Ah, student of the week. It was a hell of a title because it implied that whoever was chosen was the most special of them in the entire class room, nay the school, NAY THE WORLD! Could you imagine how special that student would be? It wouldn't matter how inferior you may have viewed yourself in the mirror or how other students would treat you on the playground or at lunch or during group time. That shit was unimportant! Being student of the week transcended that trivial grade school nonsense that would make other kids feel bad about themselves. It was magnificent!

A young Ramon Villalobos would hide his anticipation for weeks and then months until it was his turn to take his rightful place in front of the Recess lines. He would daydream while other students got to keep a journal of the dirty stuffed mascot (Bernie) that the student of the week would take in his or her charge about the far more magnificent journal entries he would transcribe.

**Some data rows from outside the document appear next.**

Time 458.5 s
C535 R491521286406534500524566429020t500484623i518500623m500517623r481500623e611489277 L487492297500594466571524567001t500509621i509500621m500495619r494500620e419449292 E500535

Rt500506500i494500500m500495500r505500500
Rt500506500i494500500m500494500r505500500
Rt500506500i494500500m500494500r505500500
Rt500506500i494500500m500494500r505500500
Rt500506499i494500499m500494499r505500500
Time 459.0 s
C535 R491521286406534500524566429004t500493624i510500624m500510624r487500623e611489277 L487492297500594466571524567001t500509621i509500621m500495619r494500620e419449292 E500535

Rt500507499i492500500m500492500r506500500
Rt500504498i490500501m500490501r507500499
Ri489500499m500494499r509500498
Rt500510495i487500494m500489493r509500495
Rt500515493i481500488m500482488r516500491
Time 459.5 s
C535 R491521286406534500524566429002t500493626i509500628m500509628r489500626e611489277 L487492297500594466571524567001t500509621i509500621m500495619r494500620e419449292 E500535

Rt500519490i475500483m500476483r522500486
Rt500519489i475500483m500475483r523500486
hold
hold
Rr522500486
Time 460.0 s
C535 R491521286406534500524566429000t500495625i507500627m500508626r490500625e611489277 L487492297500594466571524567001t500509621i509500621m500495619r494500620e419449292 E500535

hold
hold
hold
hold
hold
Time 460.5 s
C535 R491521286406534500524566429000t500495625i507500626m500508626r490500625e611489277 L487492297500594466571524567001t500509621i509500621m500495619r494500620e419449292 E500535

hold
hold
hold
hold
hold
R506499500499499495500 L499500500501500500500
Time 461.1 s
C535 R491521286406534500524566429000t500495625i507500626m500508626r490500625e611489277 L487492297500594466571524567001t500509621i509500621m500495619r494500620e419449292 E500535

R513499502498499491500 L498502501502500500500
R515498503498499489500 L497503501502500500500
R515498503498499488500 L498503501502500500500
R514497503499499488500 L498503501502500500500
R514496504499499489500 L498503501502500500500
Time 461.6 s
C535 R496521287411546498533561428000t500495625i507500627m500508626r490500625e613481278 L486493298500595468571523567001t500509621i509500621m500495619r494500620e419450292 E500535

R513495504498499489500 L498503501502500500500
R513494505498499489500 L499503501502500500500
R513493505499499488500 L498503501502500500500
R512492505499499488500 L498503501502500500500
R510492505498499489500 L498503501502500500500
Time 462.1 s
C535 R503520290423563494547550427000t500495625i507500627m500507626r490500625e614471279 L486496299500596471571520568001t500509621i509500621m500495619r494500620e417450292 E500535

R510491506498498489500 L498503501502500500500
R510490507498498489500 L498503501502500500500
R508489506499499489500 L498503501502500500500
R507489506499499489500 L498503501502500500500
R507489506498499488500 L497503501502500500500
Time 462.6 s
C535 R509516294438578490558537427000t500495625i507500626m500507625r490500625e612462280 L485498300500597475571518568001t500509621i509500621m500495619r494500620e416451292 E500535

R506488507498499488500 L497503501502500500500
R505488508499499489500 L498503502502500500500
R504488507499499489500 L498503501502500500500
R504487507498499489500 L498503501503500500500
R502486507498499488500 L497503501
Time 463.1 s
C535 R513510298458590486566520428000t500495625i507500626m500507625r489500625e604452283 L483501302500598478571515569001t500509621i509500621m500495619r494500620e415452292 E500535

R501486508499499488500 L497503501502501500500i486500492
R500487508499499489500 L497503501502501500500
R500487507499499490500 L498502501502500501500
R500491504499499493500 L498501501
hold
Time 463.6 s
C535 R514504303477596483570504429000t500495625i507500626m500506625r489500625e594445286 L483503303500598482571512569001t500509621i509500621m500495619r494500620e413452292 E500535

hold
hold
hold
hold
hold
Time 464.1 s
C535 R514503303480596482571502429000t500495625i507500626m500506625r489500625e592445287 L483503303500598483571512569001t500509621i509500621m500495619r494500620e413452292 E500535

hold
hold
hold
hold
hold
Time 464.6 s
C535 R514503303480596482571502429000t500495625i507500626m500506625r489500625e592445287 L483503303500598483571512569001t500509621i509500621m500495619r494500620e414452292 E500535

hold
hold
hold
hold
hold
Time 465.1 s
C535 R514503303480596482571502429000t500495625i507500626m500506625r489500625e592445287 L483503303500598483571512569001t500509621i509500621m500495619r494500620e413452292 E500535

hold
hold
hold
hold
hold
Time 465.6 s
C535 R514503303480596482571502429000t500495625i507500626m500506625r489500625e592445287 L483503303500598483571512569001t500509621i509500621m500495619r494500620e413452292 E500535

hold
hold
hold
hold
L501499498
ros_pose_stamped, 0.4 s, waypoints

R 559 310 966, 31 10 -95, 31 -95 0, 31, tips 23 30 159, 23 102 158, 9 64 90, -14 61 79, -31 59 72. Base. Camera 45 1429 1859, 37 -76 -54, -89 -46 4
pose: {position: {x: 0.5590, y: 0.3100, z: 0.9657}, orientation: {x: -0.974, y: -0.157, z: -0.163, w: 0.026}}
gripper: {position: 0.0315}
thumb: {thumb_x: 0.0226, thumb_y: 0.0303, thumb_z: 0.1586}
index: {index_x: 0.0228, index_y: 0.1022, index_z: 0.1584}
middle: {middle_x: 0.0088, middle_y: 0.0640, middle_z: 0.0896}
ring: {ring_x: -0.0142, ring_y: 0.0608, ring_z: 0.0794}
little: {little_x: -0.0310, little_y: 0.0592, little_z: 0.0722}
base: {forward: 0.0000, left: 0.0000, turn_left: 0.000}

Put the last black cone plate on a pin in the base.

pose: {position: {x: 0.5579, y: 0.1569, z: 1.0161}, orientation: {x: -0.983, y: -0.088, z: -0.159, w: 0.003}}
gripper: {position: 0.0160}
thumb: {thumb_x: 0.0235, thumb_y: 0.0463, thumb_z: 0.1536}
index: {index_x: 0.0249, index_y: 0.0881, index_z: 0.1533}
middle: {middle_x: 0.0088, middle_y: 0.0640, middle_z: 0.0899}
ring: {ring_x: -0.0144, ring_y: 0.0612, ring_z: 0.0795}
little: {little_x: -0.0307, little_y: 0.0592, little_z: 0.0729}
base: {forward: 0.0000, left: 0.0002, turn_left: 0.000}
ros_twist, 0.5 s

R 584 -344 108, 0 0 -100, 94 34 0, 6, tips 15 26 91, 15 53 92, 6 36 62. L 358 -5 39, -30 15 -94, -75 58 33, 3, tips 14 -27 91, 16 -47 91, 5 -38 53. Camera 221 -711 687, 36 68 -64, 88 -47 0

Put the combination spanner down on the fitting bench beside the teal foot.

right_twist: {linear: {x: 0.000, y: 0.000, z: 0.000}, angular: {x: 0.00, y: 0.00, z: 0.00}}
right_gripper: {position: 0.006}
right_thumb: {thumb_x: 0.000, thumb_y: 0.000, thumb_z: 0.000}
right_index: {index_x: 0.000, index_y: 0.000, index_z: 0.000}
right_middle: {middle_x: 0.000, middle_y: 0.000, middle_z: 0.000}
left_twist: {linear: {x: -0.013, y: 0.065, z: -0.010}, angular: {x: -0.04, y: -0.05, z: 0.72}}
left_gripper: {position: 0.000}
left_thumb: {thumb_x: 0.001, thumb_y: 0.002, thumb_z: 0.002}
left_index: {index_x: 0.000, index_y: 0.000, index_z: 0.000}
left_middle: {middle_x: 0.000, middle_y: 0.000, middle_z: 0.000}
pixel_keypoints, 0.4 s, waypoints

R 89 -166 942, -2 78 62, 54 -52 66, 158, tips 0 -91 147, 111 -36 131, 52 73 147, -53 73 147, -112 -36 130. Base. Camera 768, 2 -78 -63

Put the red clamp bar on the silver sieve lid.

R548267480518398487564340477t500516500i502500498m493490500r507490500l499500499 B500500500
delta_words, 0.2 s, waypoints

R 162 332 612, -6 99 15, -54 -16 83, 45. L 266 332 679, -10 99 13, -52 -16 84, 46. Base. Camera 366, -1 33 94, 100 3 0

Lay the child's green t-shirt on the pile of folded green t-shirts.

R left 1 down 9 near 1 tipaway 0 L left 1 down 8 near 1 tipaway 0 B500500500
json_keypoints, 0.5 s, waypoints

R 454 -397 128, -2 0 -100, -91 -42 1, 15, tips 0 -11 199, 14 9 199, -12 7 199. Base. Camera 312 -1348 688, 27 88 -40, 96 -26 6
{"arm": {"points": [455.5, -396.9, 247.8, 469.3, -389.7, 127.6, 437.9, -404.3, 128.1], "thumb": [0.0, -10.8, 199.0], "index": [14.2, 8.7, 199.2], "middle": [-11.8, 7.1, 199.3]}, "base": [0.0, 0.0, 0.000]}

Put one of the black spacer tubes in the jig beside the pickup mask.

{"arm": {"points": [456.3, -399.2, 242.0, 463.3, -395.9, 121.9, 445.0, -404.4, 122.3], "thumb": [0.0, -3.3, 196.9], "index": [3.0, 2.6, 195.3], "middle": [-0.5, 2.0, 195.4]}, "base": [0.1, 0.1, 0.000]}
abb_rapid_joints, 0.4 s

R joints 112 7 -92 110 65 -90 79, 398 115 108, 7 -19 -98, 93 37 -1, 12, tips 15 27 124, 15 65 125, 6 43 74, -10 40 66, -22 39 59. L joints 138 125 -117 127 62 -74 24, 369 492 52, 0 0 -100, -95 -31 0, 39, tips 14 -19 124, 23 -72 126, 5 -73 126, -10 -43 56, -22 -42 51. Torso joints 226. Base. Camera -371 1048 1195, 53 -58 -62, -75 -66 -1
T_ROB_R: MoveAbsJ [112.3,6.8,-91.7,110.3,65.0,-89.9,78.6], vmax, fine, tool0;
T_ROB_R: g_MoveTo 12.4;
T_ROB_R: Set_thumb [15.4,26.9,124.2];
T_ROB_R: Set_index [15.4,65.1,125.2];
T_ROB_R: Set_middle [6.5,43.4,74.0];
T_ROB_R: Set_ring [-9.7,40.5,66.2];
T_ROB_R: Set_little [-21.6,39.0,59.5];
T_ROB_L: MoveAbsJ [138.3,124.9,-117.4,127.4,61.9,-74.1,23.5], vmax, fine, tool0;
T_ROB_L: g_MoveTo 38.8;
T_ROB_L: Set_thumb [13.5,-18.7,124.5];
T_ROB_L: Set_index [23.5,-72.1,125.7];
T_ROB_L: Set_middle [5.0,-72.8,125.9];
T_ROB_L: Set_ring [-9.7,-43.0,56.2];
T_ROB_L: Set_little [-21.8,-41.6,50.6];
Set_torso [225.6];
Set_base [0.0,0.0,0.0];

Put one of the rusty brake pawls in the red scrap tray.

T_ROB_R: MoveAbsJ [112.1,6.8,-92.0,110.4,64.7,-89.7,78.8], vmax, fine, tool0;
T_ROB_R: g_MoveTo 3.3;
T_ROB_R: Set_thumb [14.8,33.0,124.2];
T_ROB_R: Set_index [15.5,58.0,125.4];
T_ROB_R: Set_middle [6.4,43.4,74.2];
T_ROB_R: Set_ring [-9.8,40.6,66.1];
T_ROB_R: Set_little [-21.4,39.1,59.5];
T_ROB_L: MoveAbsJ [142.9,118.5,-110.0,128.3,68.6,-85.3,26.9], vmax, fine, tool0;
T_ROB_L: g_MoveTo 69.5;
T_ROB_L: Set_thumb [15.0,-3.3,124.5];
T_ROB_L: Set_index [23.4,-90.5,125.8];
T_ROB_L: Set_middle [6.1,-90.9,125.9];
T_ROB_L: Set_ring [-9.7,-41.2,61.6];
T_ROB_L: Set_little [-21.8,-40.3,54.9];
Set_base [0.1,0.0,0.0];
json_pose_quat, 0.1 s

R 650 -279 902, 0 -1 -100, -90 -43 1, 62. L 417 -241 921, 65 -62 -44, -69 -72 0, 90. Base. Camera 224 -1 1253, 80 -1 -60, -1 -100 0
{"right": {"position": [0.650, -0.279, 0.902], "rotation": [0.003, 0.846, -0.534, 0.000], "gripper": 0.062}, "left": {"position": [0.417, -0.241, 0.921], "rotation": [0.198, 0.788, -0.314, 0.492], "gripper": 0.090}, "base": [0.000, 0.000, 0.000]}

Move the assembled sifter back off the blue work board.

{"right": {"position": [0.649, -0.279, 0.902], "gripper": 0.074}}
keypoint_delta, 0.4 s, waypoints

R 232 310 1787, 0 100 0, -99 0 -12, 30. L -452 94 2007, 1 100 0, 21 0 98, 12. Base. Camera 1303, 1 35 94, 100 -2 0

There would be no mind-numbingly mundane adventures of a family trip to grandma's house or an afternoon at the park watching siblings play baseball in the the inconsequential town little leagues. That was kid stuff! A young Ramon Villalobos thought tirelessly about the things he saw on TV and transpose himself into the blatant Blair Witch Project rip off specials about aliens and come up with a fantastical adventure that would blow the entire fifth grade class away. It would come time for them to write special compliments about him and draw pictures for him and the other students would pontificate about how cool he was, how funny he was, and of course, how good of a friend he was. Sure, when it was time to write compliments for his classmates, there was always a feeling of awkwardness as he always got the sneaking suspicion that the other kids in class didn't like him or trust him. He would scribble something and try to relate his compliment to the story they had shared in front of class. He'd write, "That sounded fun. You're[sic] story was good. You are a good student of the week. I hope you have a good week last week." Like the unintelligible little liar the public school system had brought him up to be and hope whoever was on the receiving end of the compliment didn't notice his insincerity too much. That they didn't realize that the story sounded boring, that it was awful, that he or she was in fact a HORRIBLE student of the week, and that he could give a crap what kind of week they had. He'd squirm as they would receive a bound book of compliments that following Monday of class and it was time to choose a new student of the week.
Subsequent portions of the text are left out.